Research output: Contribution to journalArticle

Christopher Timmermann, Meg J. Spriggs, Mendel Kaelen, Robert Leech, David J. Nutt, Rosalyn J. Moran, Robin L. Carhart-Harris, Suresh D. Muthukumaraswamy

Original languageEnglish
Pages (from-to)251-262
Number of pages12
JournalNeuropharmacology
Volume142
Early online date1 Nov 2017
DOIs
Publication statusPublished - Nov 2018

King's Authors

Abstract

Under the predictive coding framework, perceptual learning and inference are dependent on the interaction between top-down predictions and bottom-up sensory signals both between and within regions in a network.

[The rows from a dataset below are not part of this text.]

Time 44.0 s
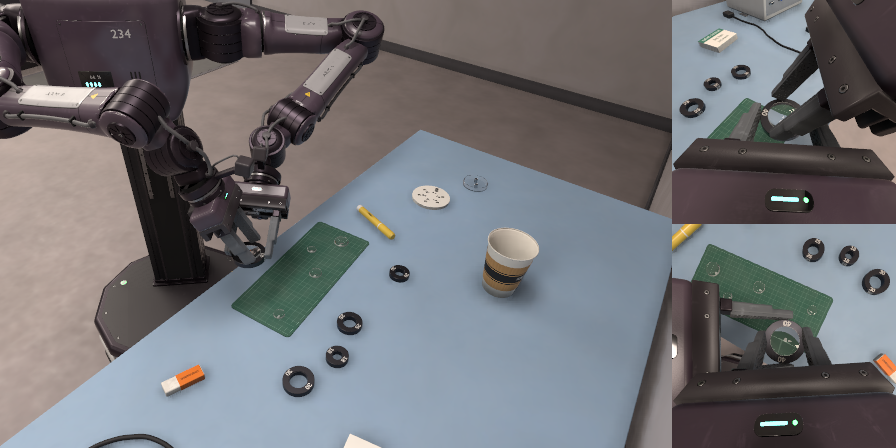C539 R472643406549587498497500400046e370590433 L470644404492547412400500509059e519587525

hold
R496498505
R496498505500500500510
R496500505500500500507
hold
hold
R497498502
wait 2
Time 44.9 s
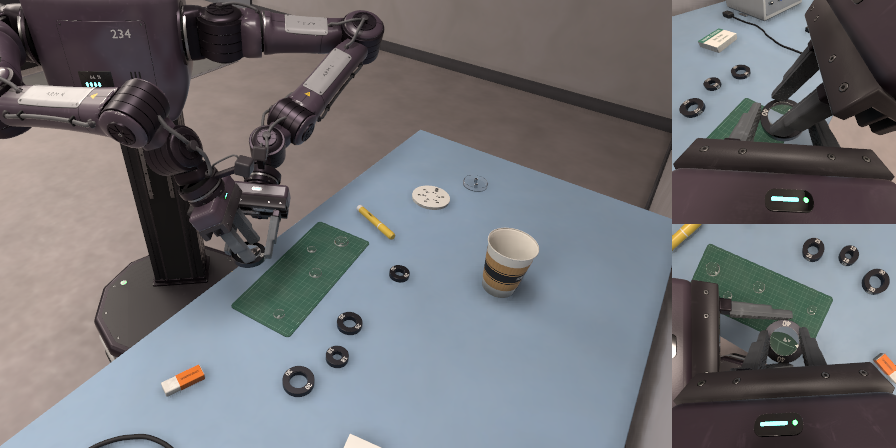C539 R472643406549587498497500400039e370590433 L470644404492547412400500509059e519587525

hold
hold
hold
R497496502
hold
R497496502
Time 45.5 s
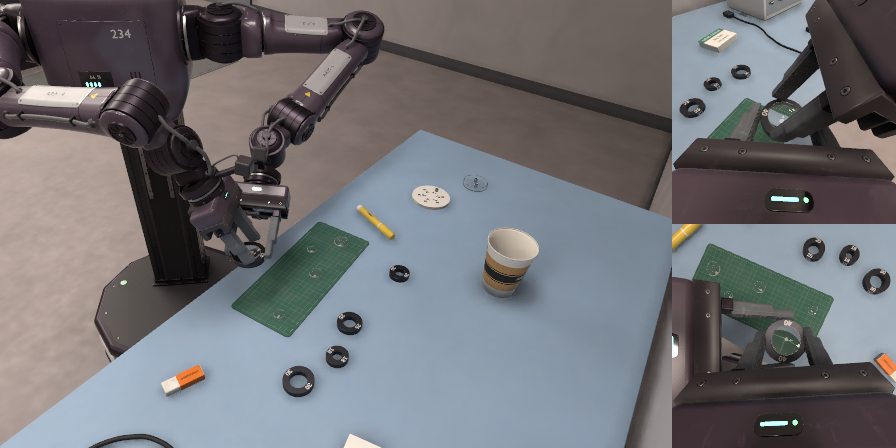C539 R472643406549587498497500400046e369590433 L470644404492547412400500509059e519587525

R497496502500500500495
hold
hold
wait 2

However, how such feedback and feedforward connections are modulated in the state induced by lysergic acid diethylamide (LSD) is poorly understood. In this study, an auditory oddball paradigm was presented to healthy participants (16 males, 4 female) under LSD and placebo, and brain activity was recorded using magnetoencephalography (MEG). Scalp level Event Related Fields (ERF) revealed reduced neural adaptation to familiar stimuli, and a blunted neural 'surprise' response to novel stimuli in the LSD condition. Dynamic causal modelling revealed that both the presentation of novel stimuli and LSD modulate backward extrinsic connectivity within a task-activated fronto-temporal network, as well as intrinsic connectivity in the primary auditory cortex. These findings show consistencies with those of previous studies of schizophrenia and ketamine but also studies of reduced consciousness - suggesting that rather than being a marker of conscious level per se, backward connectivity may index modulations of perceptual learning common to a variety of altered states of consciousness, perhaps united by a shared altered sensitivity to environmental stimuli. Since recent evidence suggests that the psychedelic state may correspond to a heightened 'level' of consciousness with respect to the normal waking state, our data warrant a re-examination of the top-down hypotheses of conscious level and suggest that several altered states may feature this specific biophysical effector. This article is part of the Special Issue entitled 'Psychedelics: New Doors, Altered Perceptions'.